Водитель посмотрел на меня так, что я пожалел о заданном вопросе.
- Уходить мне от него надо. Не могу больше, я его ненавижу. Была бы возможность, я бы его...
Он замолчал и больше мы не разговаривали. Радовался я, как ни странно, тому, что мне почти ничего не заплатили за освящение дворца-крематория. Из рук таких людей лучше ничего не брать. Господь меня пожалел. А ведь хозяин дома на Рублевке и не подозревает, какие «гроздья гнева» вызревают в душах его охранников. И непраздный вопрос возник у меня, а как охранник-водитель поступит со мной и с такими как я, если вдруг эти «гроздья гнева» лопнут?
Через два дня в трапезной нашего храма раздался телефонный звонок. Звонила больная пожилая женщина и просила освятить ее жилище. Квартира была в хрущевке, недалеко от станции метро «Университет». В назначенное время я позвонил в дверь. Мне долго не открывали. Слышались шарканье старческих ног и вздохи. Наконец, дверь открылась, и я буквально чуть не потерял сознание от жуткого запаха.
- Проходите, батюшка, как я рада, что вы приехали, - произнесла изможденная женщина в замызганном халате, из-под которого выступал огромный живот.
Я вошел в квартиру, зажимая нос и, увидев балконную дверь, бросился к ней, открыл и долго стоял на балконе, пытаясь отдышаться. Несколько раз я делал попытки войти в комнату с балкона, но меня начинало рвать от жуткого смрада. Я вынужден был отступать назад. Уж не помню, как я вошел и начал готовиться к освящению.

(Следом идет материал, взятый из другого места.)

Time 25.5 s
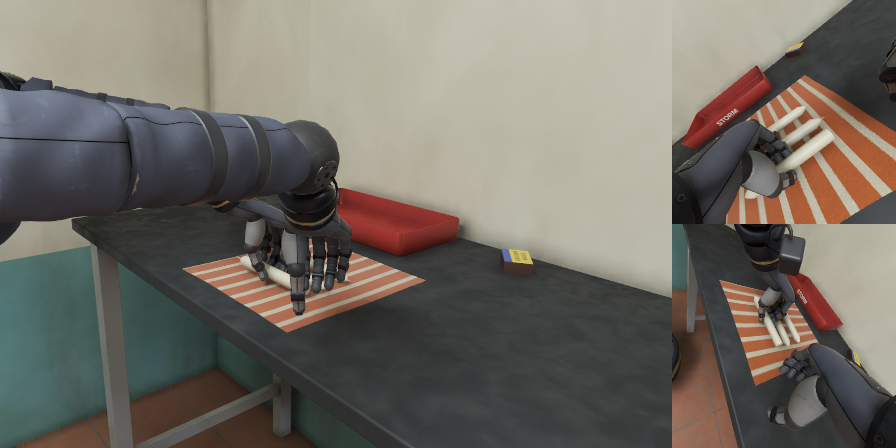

- Запах, батюшка, от моих кишок. Мне недавно раковую опухоль удалили, и теперь кишки у меня наружу, а помогать-то некому. Вот все у меня тут постоянно слетает, и запах просачивается, но я уже привыкла, вы уж, батюшка, меня извините.

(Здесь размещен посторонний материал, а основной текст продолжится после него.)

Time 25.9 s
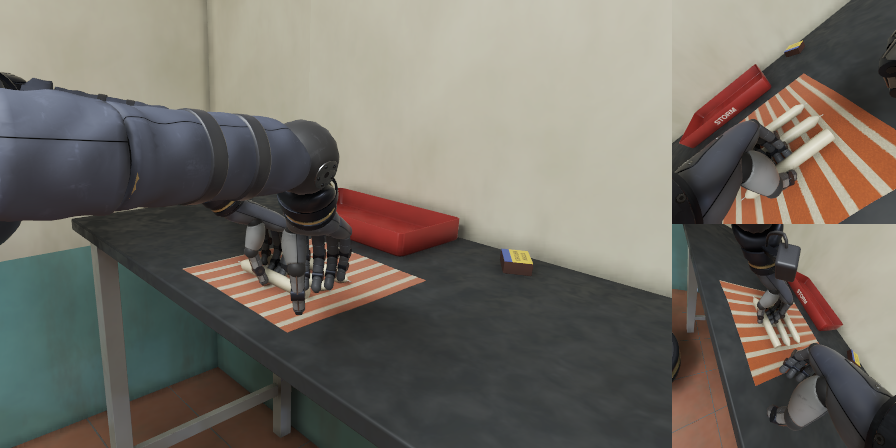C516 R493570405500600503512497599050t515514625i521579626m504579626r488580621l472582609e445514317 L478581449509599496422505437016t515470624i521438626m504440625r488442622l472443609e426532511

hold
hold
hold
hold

Обои в однокомнатной хрущевке были до того истерты и покрыты сальным налетом, что специальные наклейки с изображением Креста никак не хотели приклеиваться, и мне пришлось просто выдавливать кресты карандашом в слое настенного жира.
- Что же за вами совсем некому ухаживать? - спросил я.

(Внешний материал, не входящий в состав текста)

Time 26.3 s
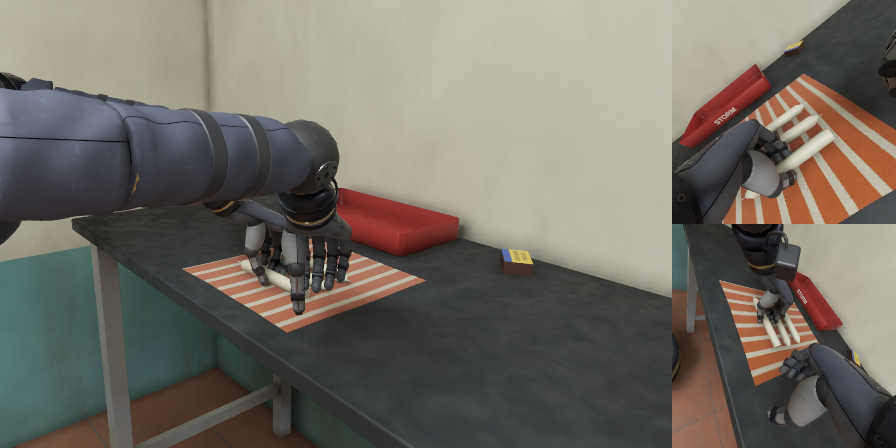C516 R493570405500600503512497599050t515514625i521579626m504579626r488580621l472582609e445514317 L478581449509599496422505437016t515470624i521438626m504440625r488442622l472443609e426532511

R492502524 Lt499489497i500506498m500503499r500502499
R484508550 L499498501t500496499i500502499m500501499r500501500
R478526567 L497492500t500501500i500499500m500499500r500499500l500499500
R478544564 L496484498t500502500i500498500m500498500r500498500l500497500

- Да никому я уже давно не нужна. Мать меня никогда не любила, я была нежеланным ребенком для нее, а мужа давно схоронила. Да и любви у нас с ним особой не было. А сын про меня давно забыл. Зайдет изредка проверить, не померла ли. Он квартиру ждет. Отец меня только и любил, папочка родимый. Вот его фотокарточка, - она показала рукой в сторону зеркала, над которым ржавой кнопкой была приколота небольшая фотография нестарого мужчины с открытым, улыбающимся русским лицом.
Когда я уходил, она протянула мне тысячу рублей, что было немного меньше суммы за рублевское освящение. В темноте коридора я незаметно вложил свернутую купюру за фотографию ее отца. Шел к метро с комом в горле, почти ничего не видя вокруг. Было очень тяжело, ведь я ничем не мог помочь этой умирающей жизни. А на Рублевку, в этот край мертвых, я больше не поеду. А еще у меня предчувствие, что скоро придет водитель с черными от гнева глазами и скажет: «Мир хижинам! Война дворцам!».